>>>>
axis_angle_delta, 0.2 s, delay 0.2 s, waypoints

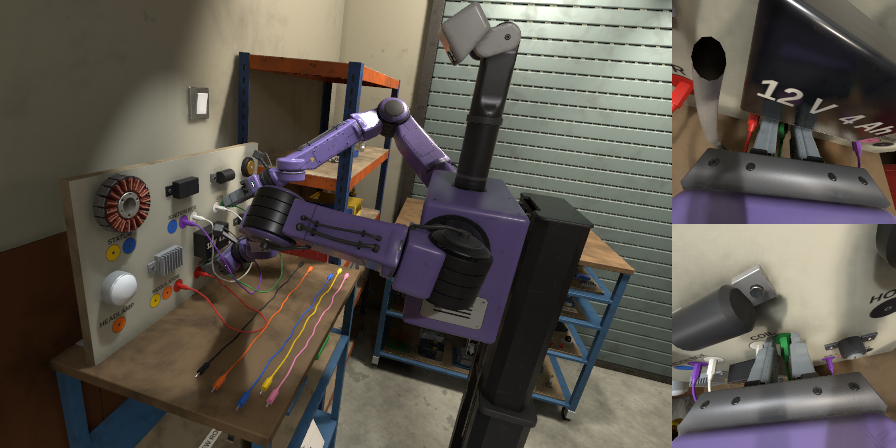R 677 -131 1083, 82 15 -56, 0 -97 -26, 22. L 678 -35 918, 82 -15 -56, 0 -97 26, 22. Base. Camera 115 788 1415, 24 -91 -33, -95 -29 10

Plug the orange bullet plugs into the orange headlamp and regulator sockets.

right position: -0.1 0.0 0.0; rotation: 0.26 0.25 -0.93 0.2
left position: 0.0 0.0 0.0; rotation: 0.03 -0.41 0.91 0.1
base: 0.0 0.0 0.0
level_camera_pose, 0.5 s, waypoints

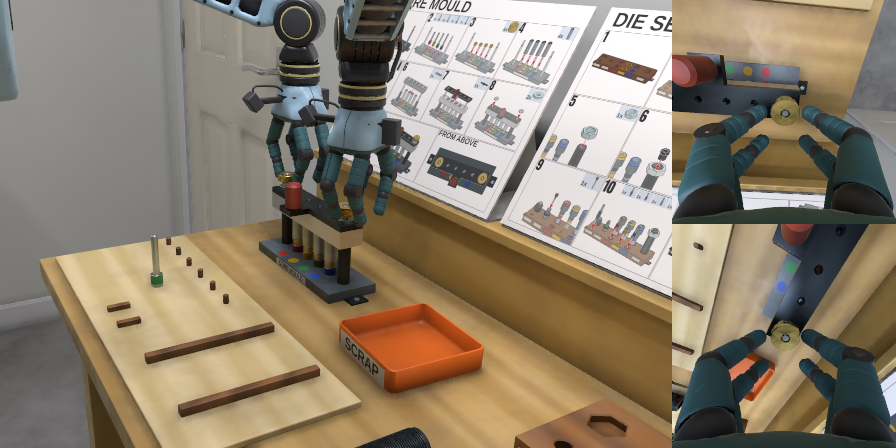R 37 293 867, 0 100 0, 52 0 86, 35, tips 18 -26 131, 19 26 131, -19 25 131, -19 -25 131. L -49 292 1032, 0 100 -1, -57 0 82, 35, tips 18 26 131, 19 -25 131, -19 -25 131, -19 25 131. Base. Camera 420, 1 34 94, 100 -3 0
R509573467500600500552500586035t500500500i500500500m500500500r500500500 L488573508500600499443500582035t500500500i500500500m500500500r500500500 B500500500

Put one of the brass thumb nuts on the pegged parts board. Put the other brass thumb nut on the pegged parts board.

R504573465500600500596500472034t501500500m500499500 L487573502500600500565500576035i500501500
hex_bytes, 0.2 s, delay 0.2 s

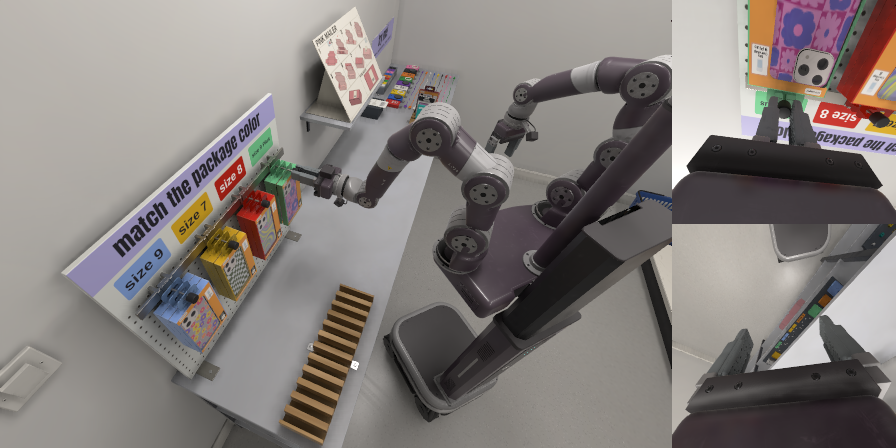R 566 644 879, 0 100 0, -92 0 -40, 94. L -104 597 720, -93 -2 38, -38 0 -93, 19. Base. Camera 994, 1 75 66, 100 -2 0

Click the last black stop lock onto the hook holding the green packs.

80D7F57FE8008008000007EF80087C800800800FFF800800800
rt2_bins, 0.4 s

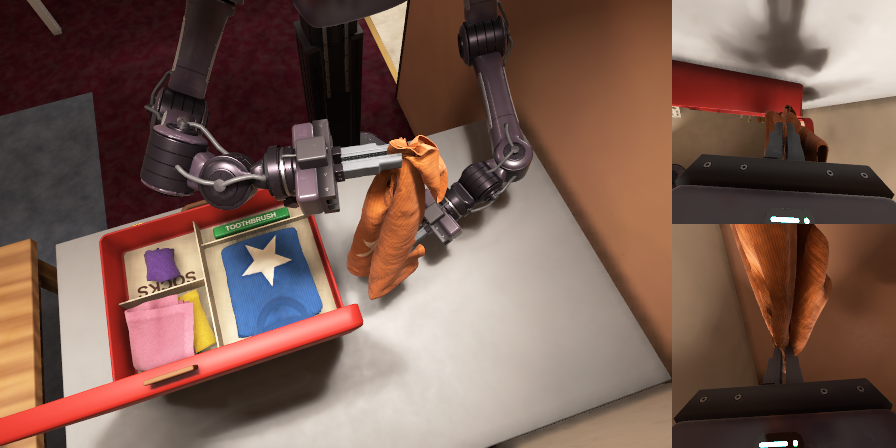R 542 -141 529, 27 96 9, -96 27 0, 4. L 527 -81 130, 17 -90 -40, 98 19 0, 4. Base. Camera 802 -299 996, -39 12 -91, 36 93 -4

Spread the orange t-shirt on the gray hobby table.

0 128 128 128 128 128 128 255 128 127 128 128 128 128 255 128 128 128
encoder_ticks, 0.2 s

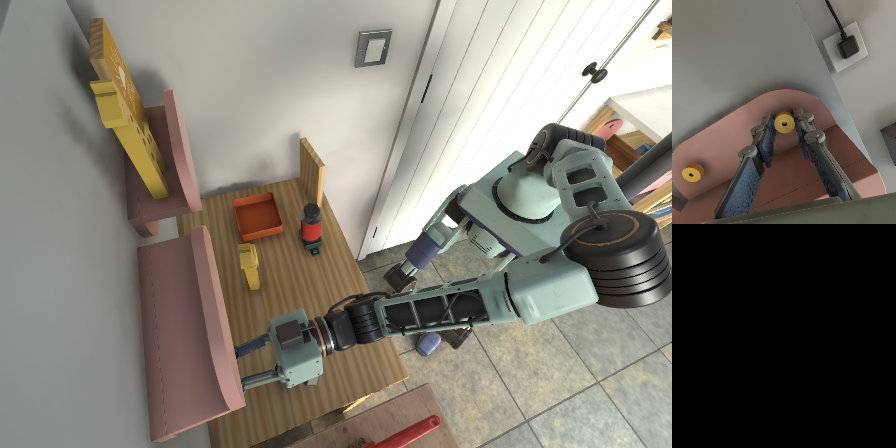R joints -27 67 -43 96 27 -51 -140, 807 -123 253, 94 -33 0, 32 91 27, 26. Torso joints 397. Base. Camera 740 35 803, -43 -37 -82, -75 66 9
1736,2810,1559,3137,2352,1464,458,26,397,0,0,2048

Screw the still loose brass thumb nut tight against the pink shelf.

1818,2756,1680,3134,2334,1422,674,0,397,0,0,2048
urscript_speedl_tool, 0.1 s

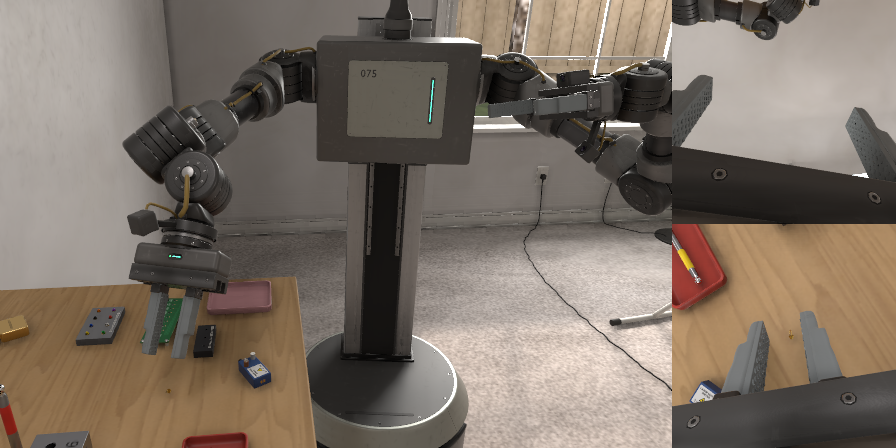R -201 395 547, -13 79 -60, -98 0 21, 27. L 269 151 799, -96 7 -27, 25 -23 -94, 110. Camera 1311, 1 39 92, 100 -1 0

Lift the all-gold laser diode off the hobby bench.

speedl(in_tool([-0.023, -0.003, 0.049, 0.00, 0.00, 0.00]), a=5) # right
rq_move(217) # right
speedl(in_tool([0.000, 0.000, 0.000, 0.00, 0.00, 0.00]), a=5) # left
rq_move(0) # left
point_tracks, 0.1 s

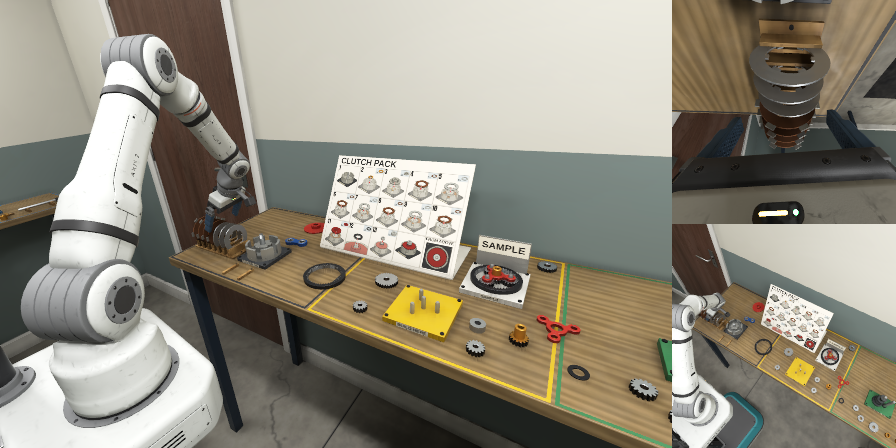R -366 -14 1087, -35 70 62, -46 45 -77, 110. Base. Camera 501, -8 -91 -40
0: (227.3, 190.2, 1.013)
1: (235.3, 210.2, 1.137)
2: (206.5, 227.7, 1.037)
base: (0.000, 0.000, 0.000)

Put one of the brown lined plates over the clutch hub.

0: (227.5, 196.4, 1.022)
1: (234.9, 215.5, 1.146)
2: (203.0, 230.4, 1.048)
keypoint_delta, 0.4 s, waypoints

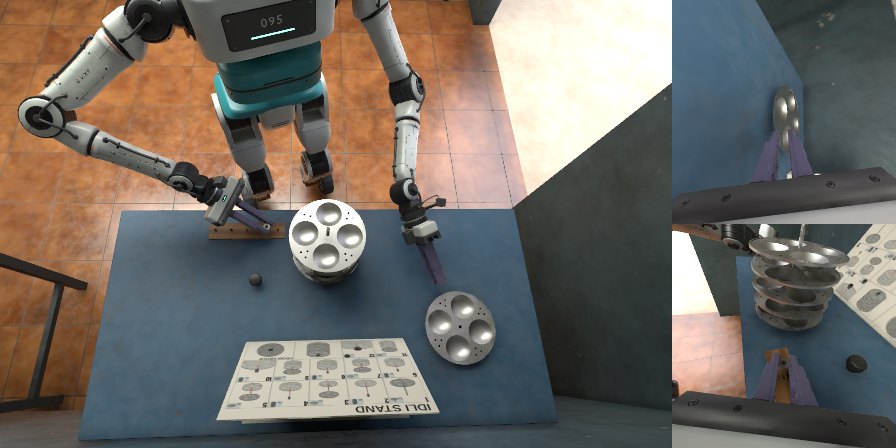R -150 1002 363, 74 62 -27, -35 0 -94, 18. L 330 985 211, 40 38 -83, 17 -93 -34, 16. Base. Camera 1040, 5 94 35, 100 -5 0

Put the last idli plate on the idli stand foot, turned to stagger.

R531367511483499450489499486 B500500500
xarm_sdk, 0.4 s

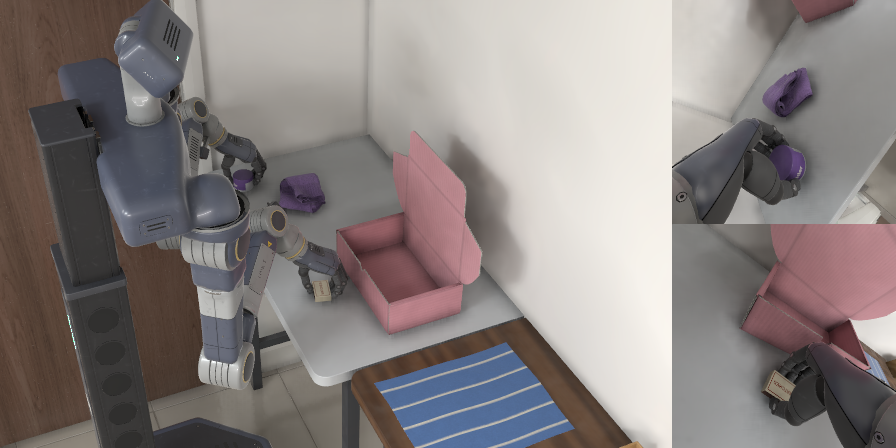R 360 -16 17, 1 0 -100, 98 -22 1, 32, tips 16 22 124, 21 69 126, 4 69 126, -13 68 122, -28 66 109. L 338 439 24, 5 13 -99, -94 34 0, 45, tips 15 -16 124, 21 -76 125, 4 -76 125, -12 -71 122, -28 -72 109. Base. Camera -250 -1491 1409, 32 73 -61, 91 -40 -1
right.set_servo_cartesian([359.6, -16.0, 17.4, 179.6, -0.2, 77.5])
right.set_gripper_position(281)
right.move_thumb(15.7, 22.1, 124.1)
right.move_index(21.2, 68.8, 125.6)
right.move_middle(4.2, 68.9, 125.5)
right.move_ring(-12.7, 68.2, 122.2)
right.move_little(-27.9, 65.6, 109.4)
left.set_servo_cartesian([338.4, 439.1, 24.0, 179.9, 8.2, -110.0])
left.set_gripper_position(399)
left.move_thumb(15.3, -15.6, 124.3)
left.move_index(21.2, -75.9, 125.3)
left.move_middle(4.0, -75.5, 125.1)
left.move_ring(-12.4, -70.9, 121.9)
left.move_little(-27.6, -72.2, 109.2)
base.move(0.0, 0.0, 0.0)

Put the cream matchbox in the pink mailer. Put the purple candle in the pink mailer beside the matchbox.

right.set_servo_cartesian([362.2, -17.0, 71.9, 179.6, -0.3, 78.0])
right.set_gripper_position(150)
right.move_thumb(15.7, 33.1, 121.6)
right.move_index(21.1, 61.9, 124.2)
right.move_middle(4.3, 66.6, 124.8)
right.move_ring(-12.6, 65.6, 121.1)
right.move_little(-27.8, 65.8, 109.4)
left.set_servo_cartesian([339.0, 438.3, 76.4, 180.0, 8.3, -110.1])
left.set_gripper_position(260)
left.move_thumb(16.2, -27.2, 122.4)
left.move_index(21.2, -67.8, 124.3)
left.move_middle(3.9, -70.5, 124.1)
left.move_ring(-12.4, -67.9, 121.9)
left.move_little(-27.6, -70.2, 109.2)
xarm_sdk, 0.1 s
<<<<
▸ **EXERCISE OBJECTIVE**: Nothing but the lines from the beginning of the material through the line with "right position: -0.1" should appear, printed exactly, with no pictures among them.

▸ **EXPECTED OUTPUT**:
axis_angle_delta, 0.2 s, delay 0.2 s, waypoints

R 677 -131 1083, 82 15 -56, 0 -97 -26, 22. L 678 -35 918, 82 -15 -56, 0 -97 26, 22. Base. Camera 115 788 1415, 24 -91 -33, -95 -29 10

Plug the orange bullet plugs into the orange headlamp and regulator sockets.

right position: -0.1 0.0 0.0; rotation: 0.26 0.25 -0.93 0.2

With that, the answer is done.